Initialization happens in the handler by calling .init(payer, params) or .init_signed(payer, params, signers). The params value must implement DeferredInit<A>:
pub trait DeferredInit<A> {
    fn init_uninit<'a>(
        self,
        target: &'a mut AccountView,
        payer: &AccountView,
        signers: &[Signer<'_, '_>],
    ) -> Result<&'a mut A, ProgramError>;
}
For Quasar program accounts (Account<T>), the T::Target (the inner data struct) already implements DeferredInit<Account<T>> automatically.
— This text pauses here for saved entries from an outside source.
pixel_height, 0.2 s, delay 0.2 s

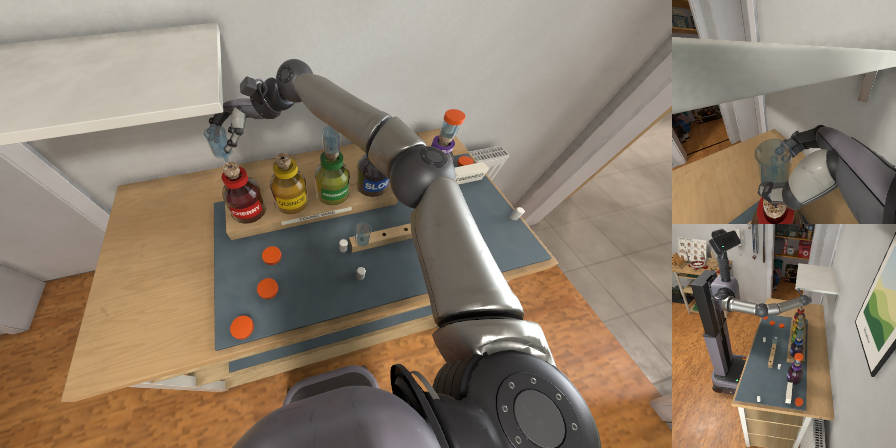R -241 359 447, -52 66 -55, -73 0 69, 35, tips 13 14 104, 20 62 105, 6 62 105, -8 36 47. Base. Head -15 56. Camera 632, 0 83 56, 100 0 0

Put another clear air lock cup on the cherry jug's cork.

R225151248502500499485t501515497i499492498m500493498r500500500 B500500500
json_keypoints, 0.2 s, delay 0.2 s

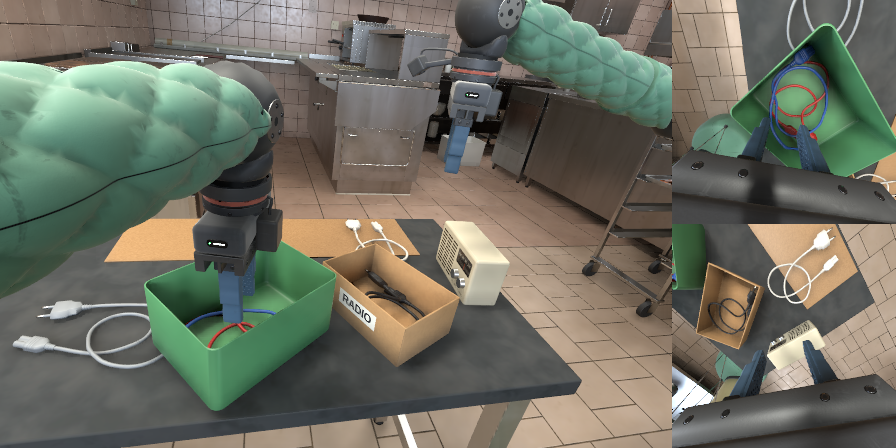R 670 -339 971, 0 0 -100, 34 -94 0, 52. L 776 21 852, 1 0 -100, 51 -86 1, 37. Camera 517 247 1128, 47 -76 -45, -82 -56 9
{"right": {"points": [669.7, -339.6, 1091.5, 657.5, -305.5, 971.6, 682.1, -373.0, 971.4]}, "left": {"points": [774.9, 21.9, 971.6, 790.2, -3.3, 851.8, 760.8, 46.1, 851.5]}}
The implementation:
  1. Verifies the account is still owned by System
  2. Fetches rent from the sysvar
  3. Calls create_account CPI to allocate T::SPACE bytes and transfer lamports
  4. Writes T::DISCRIMINATOR at the start of data
  5. Copies the provided data into the account
  6. Re-validates the account as Account<T>
  7. Returns &mut Account<T>

Uninit Usage

#[derive(Accounts)]
pub struct CreateVault {
    #[account(mut)]
    pub payer: Signer,
    pub new_vault: Uninit<Account<Vault>>,
    pub system_program: Program<SystemProgram>,
}

pub fn handler(mut ctx: Ctx<CreateVault>) -> Result<(), ProgramError> {
    let vault: &mut Account<Vault> = ctx.accounts.new_vault.init(
        &ctx.accounts.payer,
        VaultData {
            owner: *ctx.accounts.payer.address(),
            balance: PodU64::from(0),
        },
    )?;

    // vault is now a fully initialized, validated Account<Vault>
    Ok(())
}

init_signed for PDA Accounts

When the new account is a PDA that must sign its own creation, use init_signed:
let vault = ctx.accounts.new_vault.init_signed(
    &ctx.accounts.payer,
    VaultData { /* ... */ },
    &[Signer::from(&[b"vault", &[bump]])],
)?;
In practice, most programs use the #[account(init, payer = ...)] constraint instead of Uninit<A> directly. The constraint generates the same initialization code and is more concise. Uninit<A> is available for cases where you need fine-grained control over when and how initialization happens within the handler.